The Daily Galaxy: Great Discoveries Channel

A US team has now created thousands of the molecules by merging electrons with their antimatter equivalent: positrons. The discovery, reported in the journal Nature, is a critical step towards the creation of ultra-powerful lasers known as gamma-ray annihilation lasers.

"The difference in the power available from a gamma-ray laser compared to a normal laser is the same as the difference between a nuclear explosion and a chemical explosion," said Dr David Cassidy of the University of California, Riverside, and one of the authors of the paper.

"It would have an incredibly high power density."

As a result, there is a huge interest in the technology from the military as well as energy researchers who believe the lasers could be used to kick-start nuclear fusion in a reactor.

Theoretical physicist John Wheeler predicted Di-positronium existence, and was able to isolate its component "atoms", or positronium, in 1951. The short-lived, hydrogen-like atoms consist of an electron and a positron. A positron is a positively charged antiparticle, which are the mirror image of ordinary particles.

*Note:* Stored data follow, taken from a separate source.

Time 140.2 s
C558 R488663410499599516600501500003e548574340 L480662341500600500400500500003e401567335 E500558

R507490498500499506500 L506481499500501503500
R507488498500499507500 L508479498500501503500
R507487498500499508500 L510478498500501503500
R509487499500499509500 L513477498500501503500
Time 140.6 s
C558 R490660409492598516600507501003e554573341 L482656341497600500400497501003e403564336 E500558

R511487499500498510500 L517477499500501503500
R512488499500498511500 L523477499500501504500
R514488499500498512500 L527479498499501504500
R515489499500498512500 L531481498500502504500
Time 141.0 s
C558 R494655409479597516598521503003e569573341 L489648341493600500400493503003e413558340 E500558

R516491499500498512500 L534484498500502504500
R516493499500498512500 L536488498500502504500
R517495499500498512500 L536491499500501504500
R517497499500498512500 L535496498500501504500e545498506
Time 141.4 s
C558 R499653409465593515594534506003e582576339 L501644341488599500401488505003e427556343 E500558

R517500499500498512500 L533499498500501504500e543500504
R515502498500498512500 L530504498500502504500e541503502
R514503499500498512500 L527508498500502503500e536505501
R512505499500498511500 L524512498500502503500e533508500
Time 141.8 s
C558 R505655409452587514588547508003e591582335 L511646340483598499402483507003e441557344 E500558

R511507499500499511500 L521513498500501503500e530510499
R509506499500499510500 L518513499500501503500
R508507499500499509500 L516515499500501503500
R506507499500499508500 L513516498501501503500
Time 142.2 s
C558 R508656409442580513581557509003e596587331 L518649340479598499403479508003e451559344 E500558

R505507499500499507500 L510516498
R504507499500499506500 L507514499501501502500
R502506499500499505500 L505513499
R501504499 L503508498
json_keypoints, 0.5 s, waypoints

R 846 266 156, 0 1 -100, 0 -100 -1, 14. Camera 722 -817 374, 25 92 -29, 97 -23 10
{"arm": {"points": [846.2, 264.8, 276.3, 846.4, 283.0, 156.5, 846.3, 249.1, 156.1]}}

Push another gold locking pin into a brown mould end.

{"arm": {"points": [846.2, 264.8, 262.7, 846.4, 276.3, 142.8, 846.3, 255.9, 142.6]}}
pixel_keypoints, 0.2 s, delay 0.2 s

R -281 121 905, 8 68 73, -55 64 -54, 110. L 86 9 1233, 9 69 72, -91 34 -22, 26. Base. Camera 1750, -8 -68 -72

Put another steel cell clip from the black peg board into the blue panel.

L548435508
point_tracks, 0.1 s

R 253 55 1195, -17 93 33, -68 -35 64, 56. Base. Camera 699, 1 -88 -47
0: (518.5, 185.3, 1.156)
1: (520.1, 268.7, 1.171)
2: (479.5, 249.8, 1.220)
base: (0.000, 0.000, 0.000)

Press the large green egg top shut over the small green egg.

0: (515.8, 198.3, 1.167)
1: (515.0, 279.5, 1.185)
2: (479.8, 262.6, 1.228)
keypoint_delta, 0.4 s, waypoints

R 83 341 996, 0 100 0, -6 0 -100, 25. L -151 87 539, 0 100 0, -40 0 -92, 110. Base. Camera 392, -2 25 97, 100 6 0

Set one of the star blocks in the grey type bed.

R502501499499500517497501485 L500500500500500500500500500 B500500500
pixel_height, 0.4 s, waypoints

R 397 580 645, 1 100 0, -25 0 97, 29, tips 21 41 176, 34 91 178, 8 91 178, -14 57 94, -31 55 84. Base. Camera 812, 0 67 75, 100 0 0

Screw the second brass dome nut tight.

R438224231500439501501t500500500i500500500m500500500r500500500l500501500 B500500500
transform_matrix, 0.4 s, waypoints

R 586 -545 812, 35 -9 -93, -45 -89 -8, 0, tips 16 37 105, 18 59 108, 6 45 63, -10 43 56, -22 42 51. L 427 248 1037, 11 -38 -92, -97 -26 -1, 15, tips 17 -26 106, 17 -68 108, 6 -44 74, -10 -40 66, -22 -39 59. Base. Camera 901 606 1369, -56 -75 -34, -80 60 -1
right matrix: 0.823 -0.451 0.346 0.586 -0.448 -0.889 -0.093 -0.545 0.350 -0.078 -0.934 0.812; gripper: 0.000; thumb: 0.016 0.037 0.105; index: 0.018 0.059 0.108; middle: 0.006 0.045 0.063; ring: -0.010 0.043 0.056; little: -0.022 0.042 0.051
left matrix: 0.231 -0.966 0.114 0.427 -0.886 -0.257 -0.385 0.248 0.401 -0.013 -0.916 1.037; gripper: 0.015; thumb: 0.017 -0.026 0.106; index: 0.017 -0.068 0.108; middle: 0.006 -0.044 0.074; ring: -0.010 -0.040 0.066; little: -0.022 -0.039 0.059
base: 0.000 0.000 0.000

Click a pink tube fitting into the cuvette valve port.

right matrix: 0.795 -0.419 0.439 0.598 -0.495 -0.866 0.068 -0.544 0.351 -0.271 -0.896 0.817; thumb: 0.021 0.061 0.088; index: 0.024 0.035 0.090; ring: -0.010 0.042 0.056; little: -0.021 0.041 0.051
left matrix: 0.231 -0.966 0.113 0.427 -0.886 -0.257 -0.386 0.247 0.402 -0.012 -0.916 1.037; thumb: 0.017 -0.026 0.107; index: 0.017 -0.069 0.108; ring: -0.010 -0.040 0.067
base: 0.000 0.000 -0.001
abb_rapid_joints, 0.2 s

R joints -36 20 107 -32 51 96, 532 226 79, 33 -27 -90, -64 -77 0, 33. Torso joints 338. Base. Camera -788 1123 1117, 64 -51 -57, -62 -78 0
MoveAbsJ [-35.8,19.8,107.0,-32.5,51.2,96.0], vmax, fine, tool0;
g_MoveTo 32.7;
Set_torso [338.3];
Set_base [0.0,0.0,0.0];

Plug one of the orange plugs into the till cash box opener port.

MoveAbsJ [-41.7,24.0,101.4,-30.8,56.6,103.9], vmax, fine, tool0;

According to the laws of physics, there is an antiparticle for each type of particle in the Universe. For example, a positively charged proton has a corresponding negatively charged antiproton.

Therefore, according to conventional thinking, both states of antimatter and matter should have been created in equal quantities at the birth of the Universe. The dominance of matter in our world is one of science's most enduring mysteries.

Antimatter only makes fleeting appearances in our Universe when high-energy particle collisions take place, such as when cosmic rays impact the Earth's atmosphere. They are also made in the lab in particle accelerators in advanced nuclear research facilities.

These appearances are always short lived because antiparticles are destroyed when they collide with normal matter. This meeting leave a trace, often as high energy x-rays or gamma-rays, which is the type of emission used in PET (positron emission tomography) scanners to study activity in the brain. The transient nature of antiparticles has made creating and studying di-positronium very difficult.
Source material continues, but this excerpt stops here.